Dans les portraits fictifs, Murasaki Shikibu, l’auteur de Dit de Genji, et l’homme d’État Fujiwara no Michinaga sont souvent décrits comme étant très proches. Un nouvel ouvrage cherche à démêler la réalité de la fiction sur ces deux figures majeures de la période Heian au Japon.

Fille d’un pauvre érudit

Murasaki Shikibu, l’auteur de Dit de Genji, considéré comme le roman le plus ancien du monde, et le puissant homme d’État Fujiwara no Michinaga ont tous deux vécu pendant la période Heian (794-1185). Dans des contextes fictifs, ils sont souvent décrits comme très proches, voire amoureux.

Murasaki Shikibu vers Fujiwara no Michinagade Kuramoto Kazuhiro

Dans son nouvel ouvrage, Kuramoto Kazuhiro, professeur au Centre international de recherche en études japonaises, tente d’apporter des éléments plus nuancés. « Comment pouvons-nous caractériser la nature d’une situation lorsque des histoires prennent vie et que certains croient à tort que Murasaki Shikibu et Fujiwara no Michinaga étaient exactement tels qu’ils apparaissent dans la série télévisée ? » peut-on lire en introduction. Dans son livre, l’auteur cherche à affirmer ce qui peut être considéré comme une vérité à partir de sources primaires, comme les journaux intimes qui lui ont appartenu. Son écriture se concentre sur les deux personnages, mais ici je veux me concentrer sur Murasaki Shikibu.

Les parents de Murasaki Shikibu sont nés dans le clan Fujiwara, dans le nord du pays. Ils appartenaient donc à l’aristocratie, même si l’auteur du livre note que son père, Tametoki, était issu d’une branche mineure et n’était donc qu’un « pauvre érudit sans position officielle ». En fait, le vrai nom de Murasaki est inconnu. Le nom « Murasaki Shikibu » lui fut ensuite donné par des écrivains par commodité. Différentes théories peinent également à s’entendre sur l’année de sa naissance. Pour Kuramoto Kazuhiro, elle est née en 973.

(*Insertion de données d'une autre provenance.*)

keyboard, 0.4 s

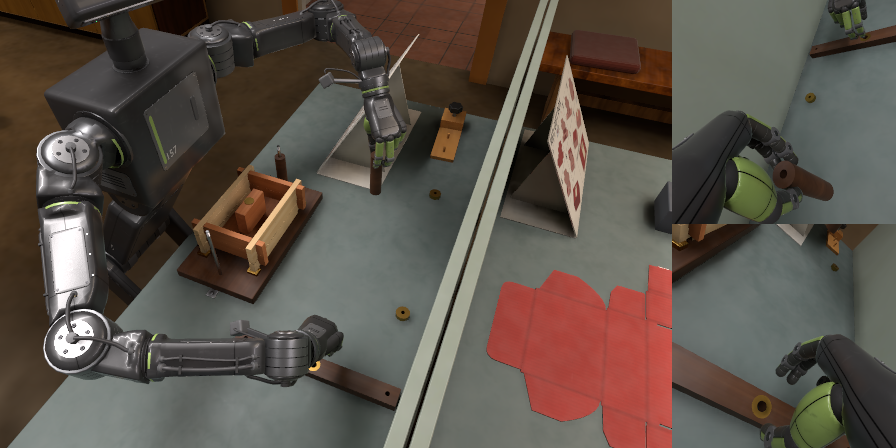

Sa mère est décédée prématurément et son père s’est remarié. Plus tard, après une longue période sans exercer aucune fonction, il devient gouverneur régional. Murasaki Shikibu souhaitait plus que tout acquérir des connaissances dès son plus jeune âge. C’est son père qui lui a appris les classiques chinois. Les œuvres bouddhistes, la poésie japonaise et d’autres littératures n’avaient que peu de secrets pour elle. Il est même devenu un auteur accompli de poèmes wakaun talent qui lui ouvrira les portes de la cour.

Une union à court terme

En 998, Murasaki Shikibu épousa Fujiwara no Nobutaka, un fonctionnaire compétent d’une quarantaine d’années. Il avait déjà eu des enfants avec trois autres femmes. Il est décrit par Kuramoto Kazuhiro comme « dissipé ». Murasaki Shikibu avait presque 25 ans lorsqu’elle s’est mariée, ce qui était plutôt tard pour l’époque. Selon la coutume, ce sont les hommes qui entraient dans le domicile de la femme au moment du mariage. Cependant, son père n’ayant occupé aucun poste pendant une longue période lorsqu’elle était jeune, le budget familial se trouva sévèrement restreint. Trouver un prétendant avant 25 ans était impossible.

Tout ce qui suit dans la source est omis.